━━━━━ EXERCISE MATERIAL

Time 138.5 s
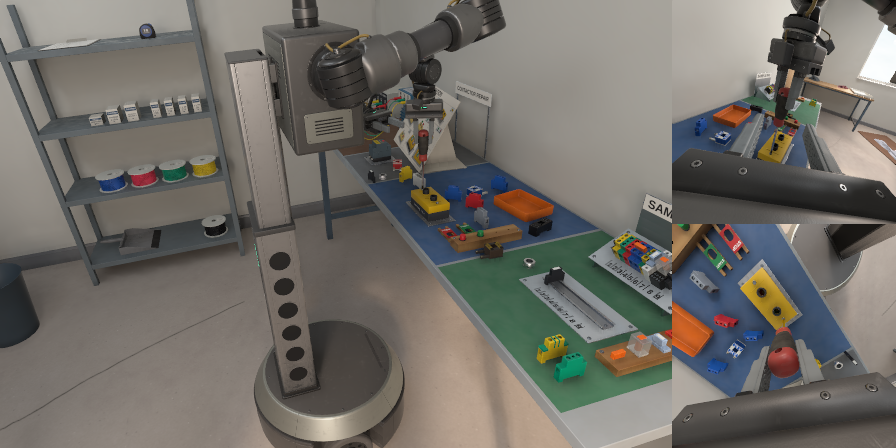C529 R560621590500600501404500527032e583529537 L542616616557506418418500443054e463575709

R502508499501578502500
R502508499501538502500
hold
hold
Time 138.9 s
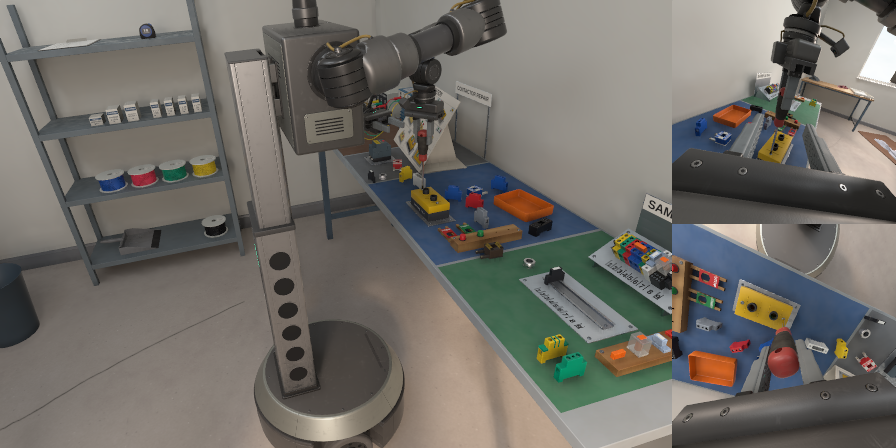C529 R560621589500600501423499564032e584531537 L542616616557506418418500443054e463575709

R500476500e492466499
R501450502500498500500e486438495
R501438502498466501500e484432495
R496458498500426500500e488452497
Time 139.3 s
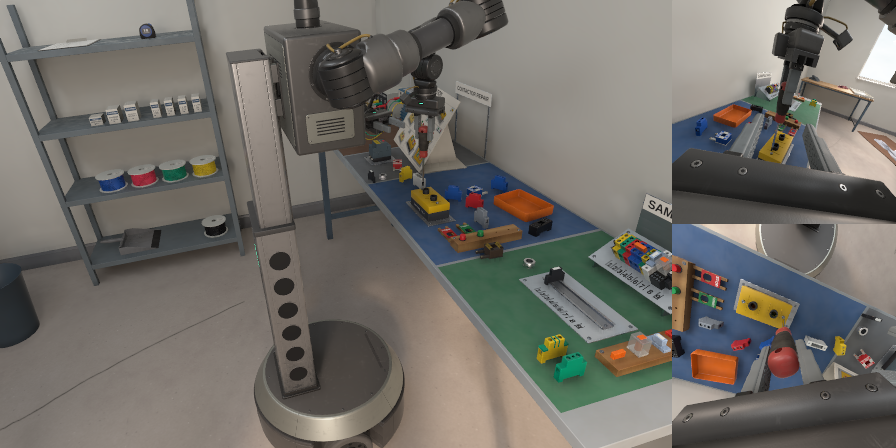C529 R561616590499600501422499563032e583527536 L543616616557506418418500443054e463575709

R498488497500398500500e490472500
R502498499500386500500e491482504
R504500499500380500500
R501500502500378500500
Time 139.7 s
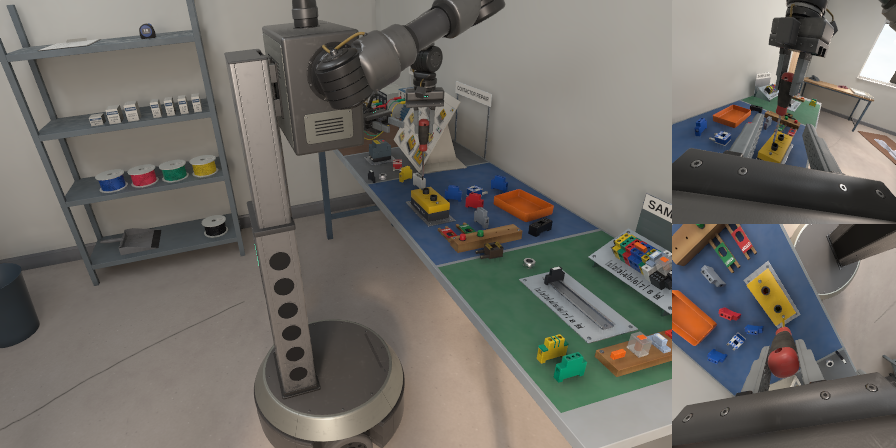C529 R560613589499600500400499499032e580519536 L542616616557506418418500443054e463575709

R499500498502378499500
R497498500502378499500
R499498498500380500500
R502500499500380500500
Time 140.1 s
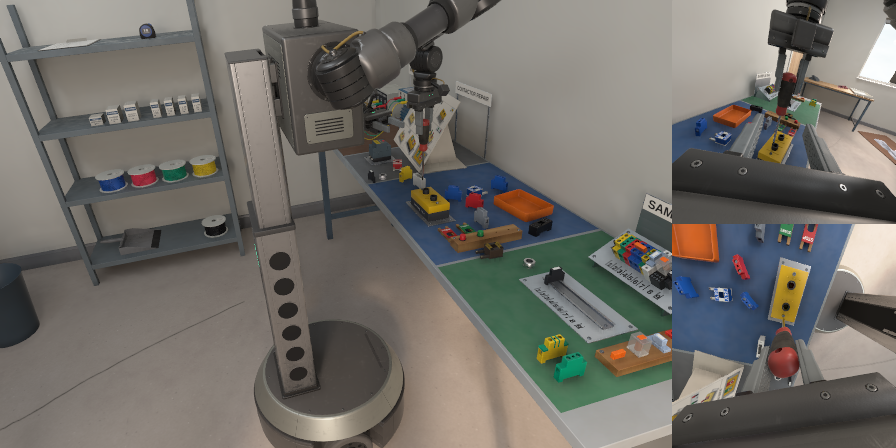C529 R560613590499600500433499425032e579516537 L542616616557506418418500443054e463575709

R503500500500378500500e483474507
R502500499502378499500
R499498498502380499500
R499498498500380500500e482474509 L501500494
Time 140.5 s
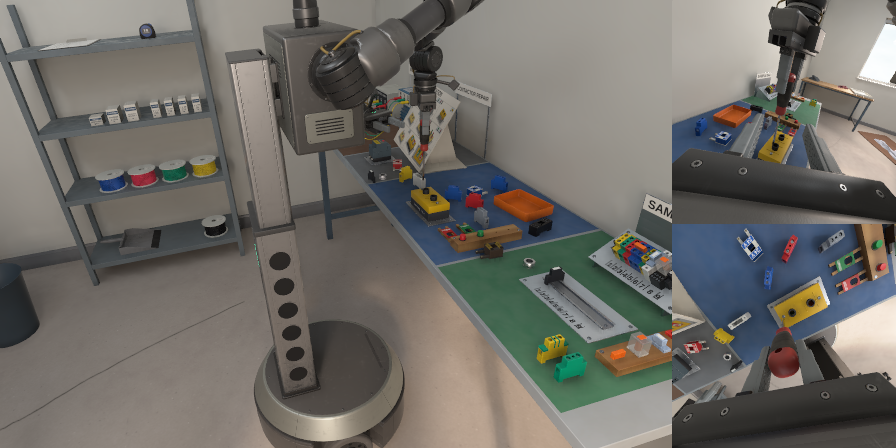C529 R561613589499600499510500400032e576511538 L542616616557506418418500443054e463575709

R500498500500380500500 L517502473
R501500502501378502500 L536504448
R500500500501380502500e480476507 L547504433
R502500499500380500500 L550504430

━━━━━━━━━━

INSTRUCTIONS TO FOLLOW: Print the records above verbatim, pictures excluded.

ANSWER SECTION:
Time 138.5 s
C529 R560621590500600501404500527032e583529537 L542616616557506418418500443054e463575709

R502508499501578502500
R502508499501538502500
hold
hold
Time 138.9 s
C529 R560621589500600501423499564032e584531537 L542616616557506418418500443054e463575709

R500476500e492466499
R501450502500498500500e486438495
R501438502498466501500e484432495
R496458498500426500500e488452497
Time 139.3 s
C529 R561616590499600501422499563032e583527536 L543616616557506418418500443054e463575709

R498488497500398500500e490472500
R502498499500386500500e491482504
R504500499500380500500
R501500502500378500500
Time 139.7 s
C529 R560613589499600500400499499032e580519536 L542616616557506418418500443054e463575709

R499500498502378499500
R497498500502378499500
R499498498500380500500
R502500499500380500500
Time 140.1 s
C529 R560613590499600500433499425032e579516537 L542616616557506418418500443054e463575709

R503500500500378500500e483474507
R502500499502378499500
R499498498502380499500
R499498498500380500500e482474509 L501500494
Time 140.5 s
C529 R561613589499600499510500400032e576511538 L542616616557506418418500443054e463575709

R500498500500380500500 L517502473
R501500502501378502500 L536504448
R500500500501380502500e480476507 L547504433
R502500499500380500500 L550504430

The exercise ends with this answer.